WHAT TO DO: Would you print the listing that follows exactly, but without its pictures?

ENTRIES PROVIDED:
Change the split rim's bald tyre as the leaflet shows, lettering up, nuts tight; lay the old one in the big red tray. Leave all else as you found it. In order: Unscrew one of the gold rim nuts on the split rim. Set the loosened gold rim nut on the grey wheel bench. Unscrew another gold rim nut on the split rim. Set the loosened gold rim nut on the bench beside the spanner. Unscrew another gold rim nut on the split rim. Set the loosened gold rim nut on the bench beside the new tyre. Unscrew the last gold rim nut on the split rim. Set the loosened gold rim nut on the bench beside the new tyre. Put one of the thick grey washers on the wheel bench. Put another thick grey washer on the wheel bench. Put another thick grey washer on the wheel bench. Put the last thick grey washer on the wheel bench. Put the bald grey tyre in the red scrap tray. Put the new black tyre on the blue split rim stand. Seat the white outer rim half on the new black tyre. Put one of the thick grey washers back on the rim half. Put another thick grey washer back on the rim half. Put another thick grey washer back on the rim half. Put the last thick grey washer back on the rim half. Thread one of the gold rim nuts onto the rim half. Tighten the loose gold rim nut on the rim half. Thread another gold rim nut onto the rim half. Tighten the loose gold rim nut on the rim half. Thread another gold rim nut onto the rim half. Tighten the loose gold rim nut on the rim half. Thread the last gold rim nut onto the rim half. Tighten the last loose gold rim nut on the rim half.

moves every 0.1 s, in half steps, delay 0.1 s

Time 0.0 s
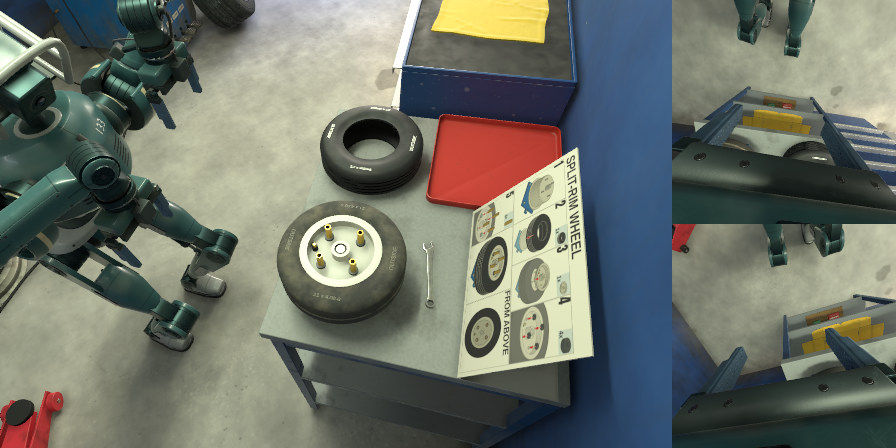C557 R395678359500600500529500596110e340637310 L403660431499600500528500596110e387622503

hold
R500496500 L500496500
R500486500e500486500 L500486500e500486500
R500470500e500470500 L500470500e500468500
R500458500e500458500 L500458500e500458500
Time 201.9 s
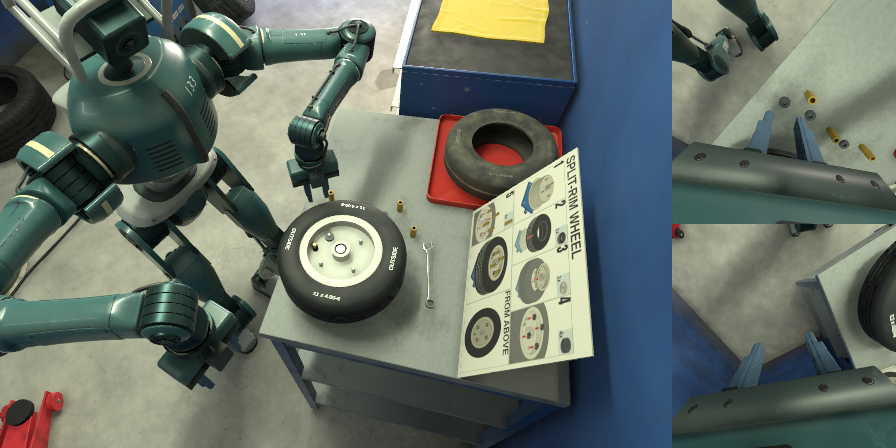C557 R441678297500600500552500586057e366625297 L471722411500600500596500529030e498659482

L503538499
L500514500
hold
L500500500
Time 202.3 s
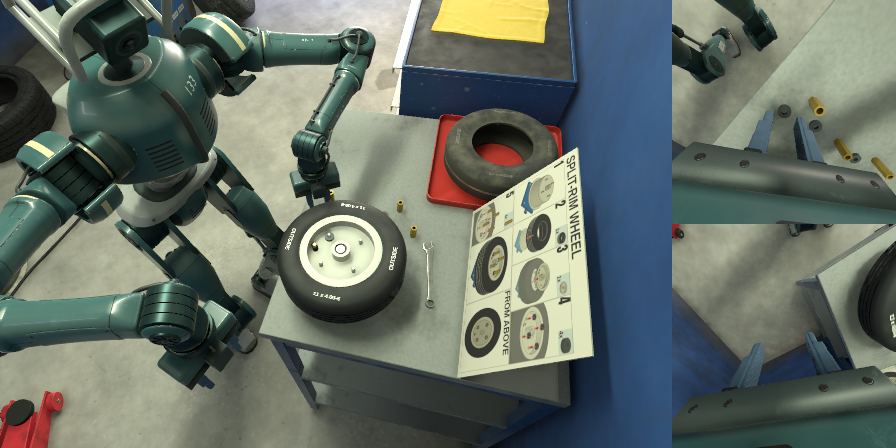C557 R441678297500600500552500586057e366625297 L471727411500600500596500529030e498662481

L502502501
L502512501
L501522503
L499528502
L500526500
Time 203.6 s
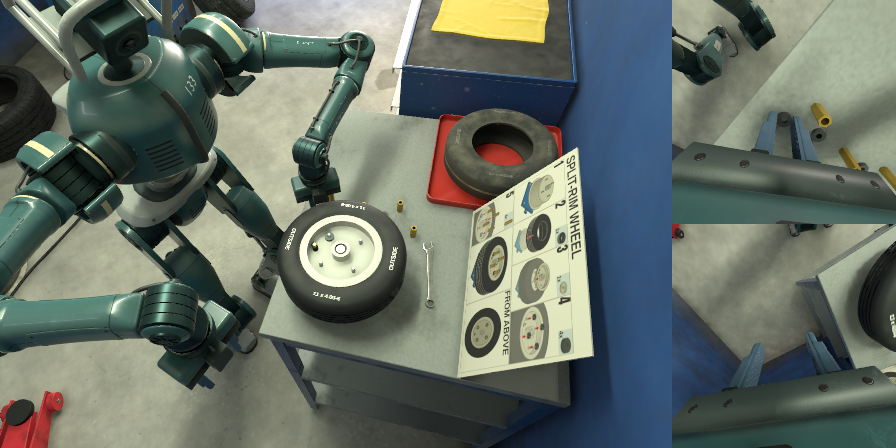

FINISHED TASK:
Change the split rim's bald tyre as the leaflet shows, lettering up, nuts tight; lay the old one in the big red tray. Leave all else as you found it. In order: Unscrew one of the gold rim nuts on the split rim. Set the loosened gold rim nut on the grey wheel bench. Unscrew another gold rim nut on the split rim. Set the loosened gold rim nut on the bench beside the spanner. Unscrew another gold rim nut on the split rim. Set the loosened gold rim nut on the bench beside the new tyre. Unscrew the last gold rim nut on the split rim. Set the loosened gold rim nut on the bench beside the new tyre. Put one of the thick grey washers on the wheel bench. Put another thick grey washer on the wheel bench. Put another thick grey washer on the wheel bench. Put the last thick grey washer on the wheel bench. Put the bald grey tyre in the red scrap tray. Put the new black tyre on the blue split rim stand. Seat the white outer rim half on the new black tyre. Put one of the thick grey washers back on the rim half. Put another thick grey washer back on the rim half. Put another thick grey washer back on the rim half. Put the last thick grey washer back on the rim half. Thread one of the gold rim nuts onto the rim half. Tighten the loose gold rim nut on the rim half. Thread another gold rim nut onto the rim half. Tighten the loose gold rim nut on the rim half. Thread another gold rim nut onto the rim half. Tighten the loose gold rim nut on the rim half. Thread the last gold rim nut onto the rim half. Tighten the last loose gold rim nut on the rim half.

moves every 0.1 s, in half steps, delay 0.1 s

Time 0.0 s
C557 R395678359500600500529500596110e340637310 L403660431499600500528500596110e387622503

hold
R500496500 L500496500
R500486500e500486500 L500486500e500486500
R500470500e500470500 L500470500e500468500
R500458500e500458500 L500458500e500458500
Time 201.9 s
C557 R441678297500600500552500586057e366625297 L471722411500600500596500529030e498659482

L503538499
L500514500
hold
L500500500
Time 202.3 s
C557 R441678297500600500552500586057e366625297 L471727411500600500596500529030e498662481

L502502501
L502512501
L501522503
L499528502
L500526500
Time 203.6 s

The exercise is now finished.